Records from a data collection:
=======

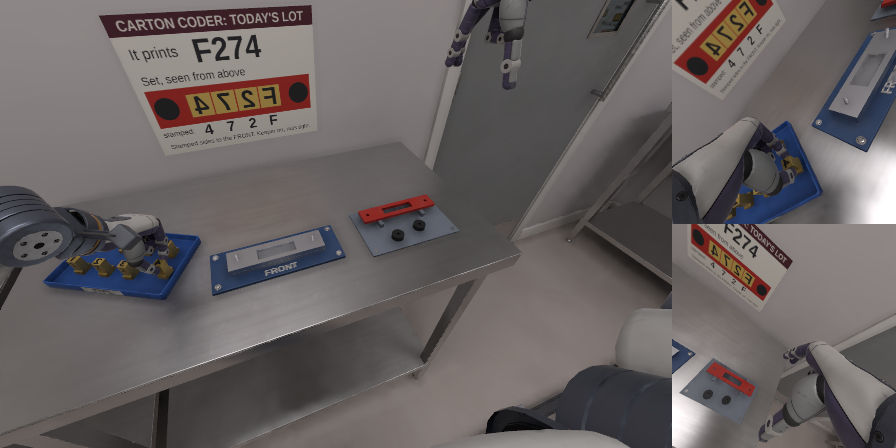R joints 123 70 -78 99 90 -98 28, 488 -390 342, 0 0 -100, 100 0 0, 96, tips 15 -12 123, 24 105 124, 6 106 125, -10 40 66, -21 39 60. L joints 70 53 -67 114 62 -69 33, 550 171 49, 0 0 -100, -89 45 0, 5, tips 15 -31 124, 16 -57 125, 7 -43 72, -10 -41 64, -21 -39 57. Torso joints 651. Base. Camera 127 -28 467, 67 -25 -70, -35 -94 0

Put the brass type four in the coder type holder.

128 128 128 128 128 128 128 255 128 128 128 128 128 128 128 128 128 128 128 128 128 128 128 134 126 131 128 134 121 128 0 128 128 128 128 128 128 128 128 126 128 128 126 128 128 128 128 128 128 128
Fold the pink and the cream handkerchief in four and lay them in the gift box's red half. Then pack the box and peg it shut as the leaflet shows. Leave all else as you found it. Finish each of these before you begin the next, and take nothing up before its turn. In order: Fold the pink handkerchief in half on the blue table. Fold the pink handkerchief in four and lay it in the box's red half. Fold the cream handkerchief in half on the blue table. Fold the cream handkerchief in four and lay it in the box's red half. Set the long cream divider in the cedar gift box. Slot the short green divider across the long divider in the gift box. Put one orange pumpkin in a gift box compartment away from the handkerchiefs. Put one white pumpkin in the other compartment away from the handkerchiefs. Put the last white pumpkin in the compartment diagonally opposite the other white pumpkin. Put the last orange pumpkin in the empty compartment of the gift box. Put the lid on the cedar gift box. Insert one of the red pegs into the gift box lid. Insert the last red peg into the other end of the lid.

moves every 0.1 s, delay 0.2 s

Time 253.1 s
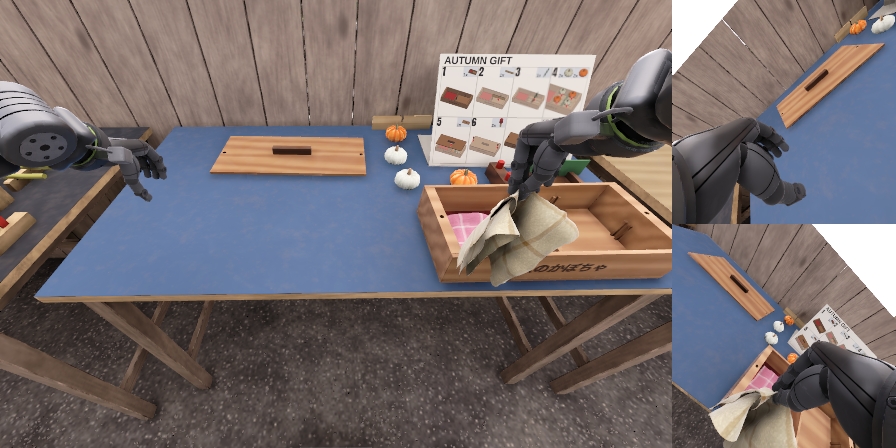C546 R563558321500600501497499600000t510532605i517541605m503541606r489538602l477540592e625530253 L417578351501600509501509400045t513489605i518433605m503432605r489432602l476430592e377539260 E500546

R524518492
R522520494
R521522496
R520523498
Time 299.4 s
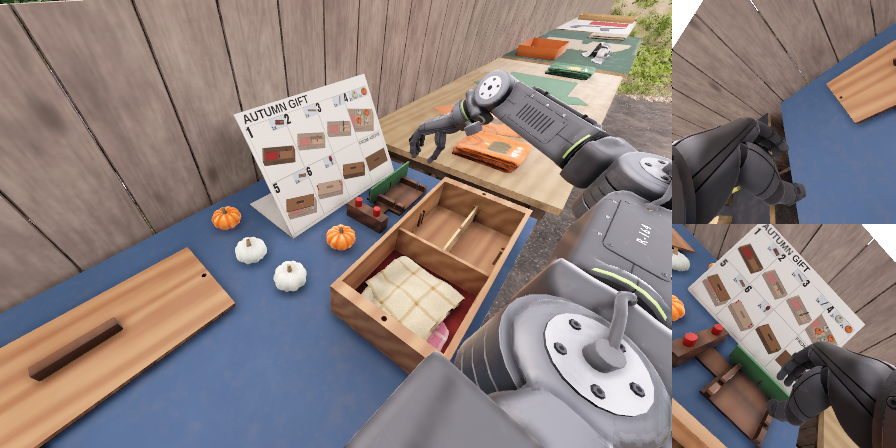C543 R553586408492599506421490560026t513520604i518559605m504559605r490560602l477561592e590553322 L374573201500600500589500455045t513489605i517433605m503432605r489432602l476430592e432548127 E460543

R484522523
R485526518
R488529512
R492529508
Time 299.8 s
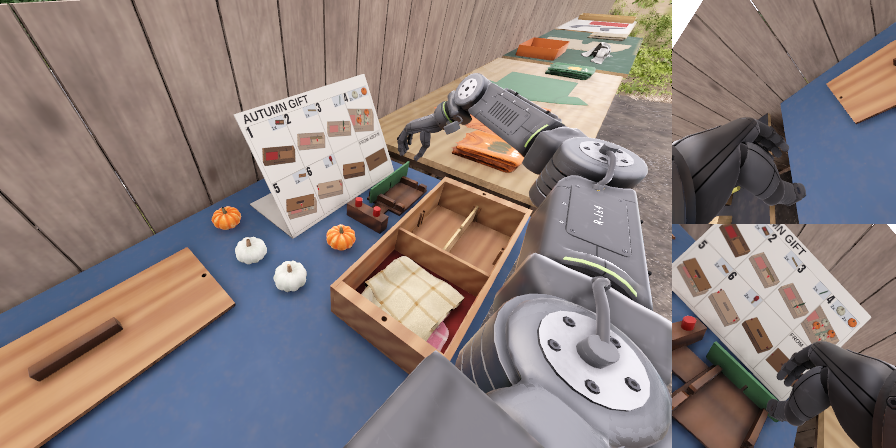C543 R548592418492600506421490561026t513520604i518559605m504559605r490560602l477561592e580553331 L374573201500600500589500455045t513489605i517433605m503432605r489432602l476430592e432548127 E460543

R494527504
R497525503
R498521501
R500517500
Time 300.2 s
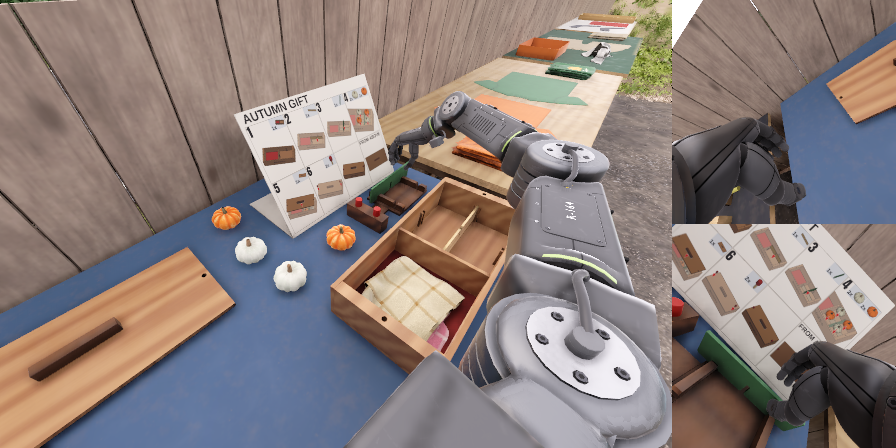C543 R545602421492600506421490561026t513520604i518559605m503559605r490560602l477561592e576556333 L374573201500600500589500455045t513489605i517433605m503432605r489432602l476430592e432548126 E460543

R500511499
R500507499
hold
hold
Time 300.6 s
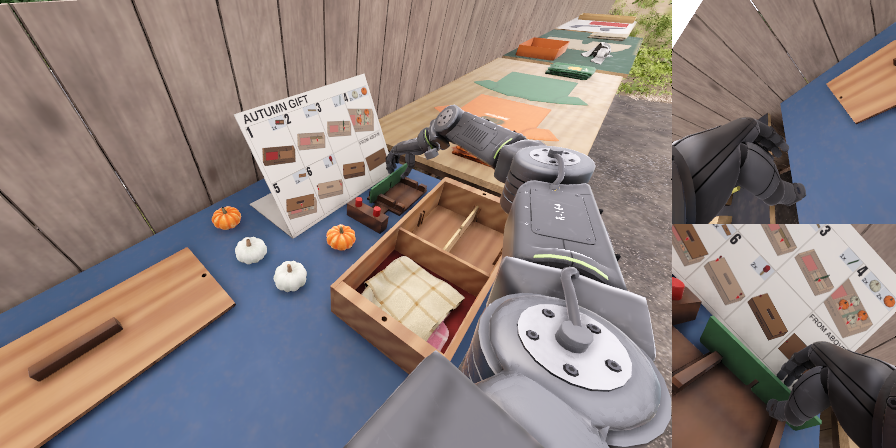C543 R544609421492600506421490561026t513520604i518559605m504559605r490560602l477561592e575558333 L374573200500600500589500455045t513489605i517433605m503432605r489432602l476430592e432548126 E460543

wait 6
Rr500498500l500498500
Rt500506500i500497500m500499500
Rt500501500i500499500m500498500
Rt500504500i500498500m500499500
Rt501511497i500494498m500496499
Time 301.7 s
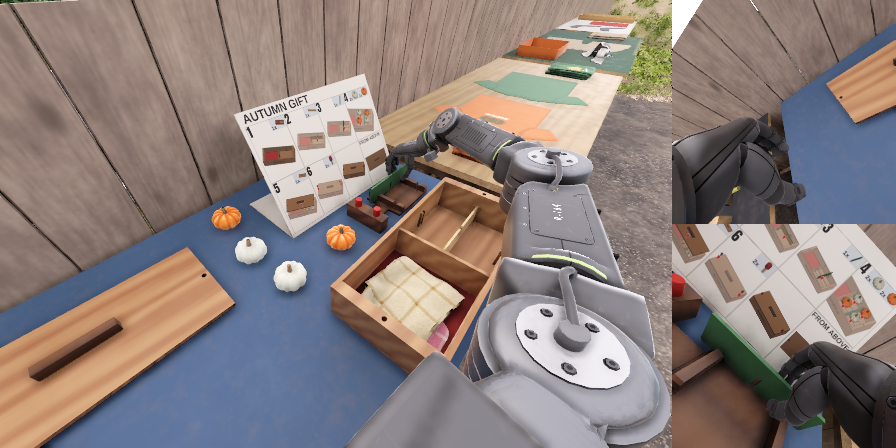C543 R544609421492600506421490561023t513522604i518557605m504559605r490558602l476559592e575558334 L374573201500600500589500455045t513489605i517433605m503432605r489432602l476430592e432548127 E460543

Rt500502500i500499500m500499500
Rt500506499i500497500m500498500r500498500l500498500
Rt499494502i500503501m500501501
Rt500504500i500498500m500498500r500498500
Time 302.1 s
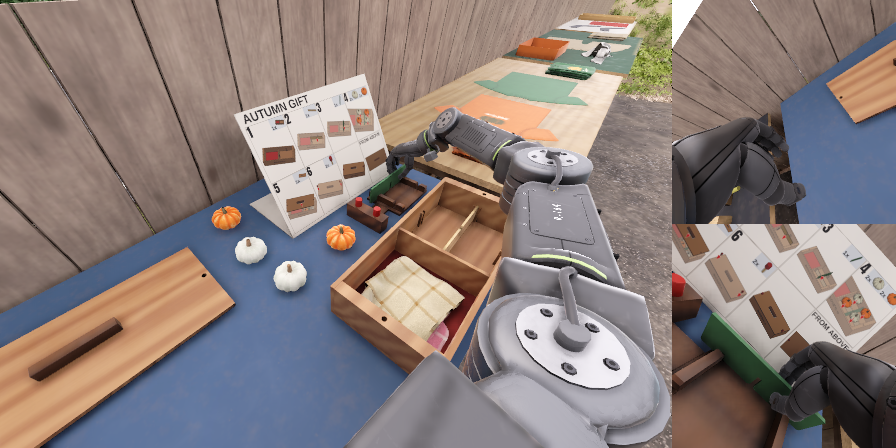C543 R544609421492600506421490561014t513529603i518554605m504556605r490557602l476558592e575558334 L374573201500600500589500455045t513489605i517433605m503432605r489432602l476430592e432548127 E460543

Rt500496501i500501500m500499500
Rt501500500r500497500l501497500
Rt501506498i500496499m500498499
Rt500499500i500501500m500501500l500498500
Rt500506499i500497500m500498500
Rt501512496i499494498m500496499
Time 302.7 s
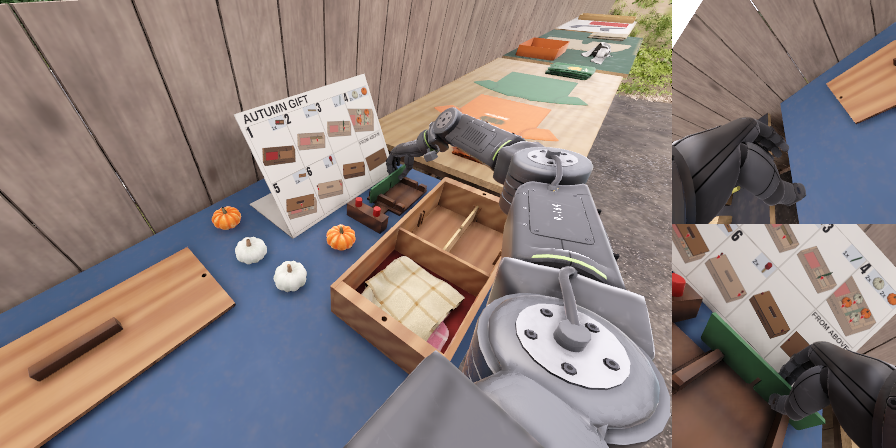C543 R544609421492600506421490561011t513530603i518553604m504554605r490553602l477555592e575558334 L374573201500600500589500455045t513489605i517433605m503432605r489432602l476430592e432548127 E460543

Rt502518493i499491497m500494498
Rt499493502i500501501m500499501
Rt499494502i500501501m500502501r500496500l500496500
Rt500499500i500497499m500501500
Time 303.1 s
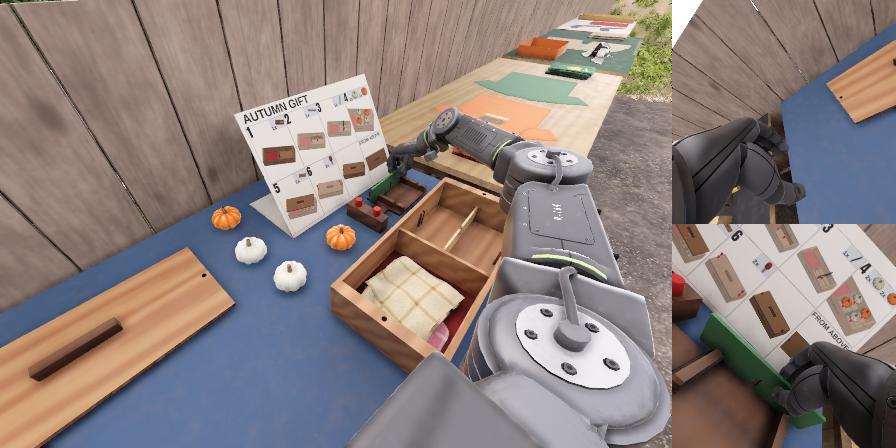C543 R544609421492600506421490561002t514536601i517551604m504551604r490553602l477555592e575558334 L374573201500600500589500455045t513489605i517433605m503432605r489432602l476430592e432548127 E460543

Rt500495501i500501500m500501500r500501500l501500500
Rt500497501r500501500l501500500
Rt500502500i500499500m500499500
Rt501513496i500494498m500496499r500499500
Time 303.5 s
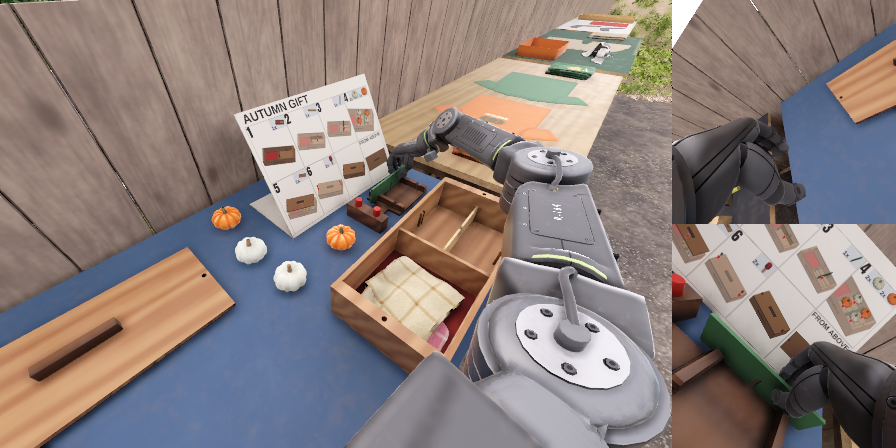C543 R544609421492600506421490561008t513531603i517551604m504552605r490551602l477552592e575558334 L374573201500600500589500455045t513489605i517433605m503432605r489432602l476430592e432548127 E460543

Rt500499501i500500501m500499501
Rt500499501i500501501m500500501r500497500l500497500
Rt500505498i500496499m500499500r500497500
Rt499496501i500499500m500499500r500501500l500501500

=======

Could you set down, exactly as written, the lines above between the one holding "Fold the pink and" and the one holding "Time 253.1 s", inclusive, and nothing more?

Fold the pink and the cream handkerchief in four and lay them in the gift box's red half. Then pack the box and peg it shut as the leaflet shows. Leave all else as you found it. Finish each of these before you begin the next, and take nothing up before its turn. In order: Fold the pink handkerchief in half on the blue table. Fold the pink handkerchief in four and lay it in the box's red half. Fold the cream handkerchief in half on the blue table. Fold the cream handkerchief in four and lay it in the box's red half. Set the long cream divider in the cedar gift box. Slot the short green divider across the long divider in the gift box. Put one orange pumpkin in a gift box compartment away from the handkerchiefs. Put one white pumpkin in the other compartment away from the handkerchiefs. Put the last white pumpkin in the compartment diagonally opposite the other white pumpkin. Put the last orange pumpkin in the empty compartment of the gift box. Put the lid on the cedar gift box. Insert one of the red pegs into the gift box lid. Insert the last red peg into the other end of the lid.

moves every 0.1 s, delay 0.2 s

Time 253.1 s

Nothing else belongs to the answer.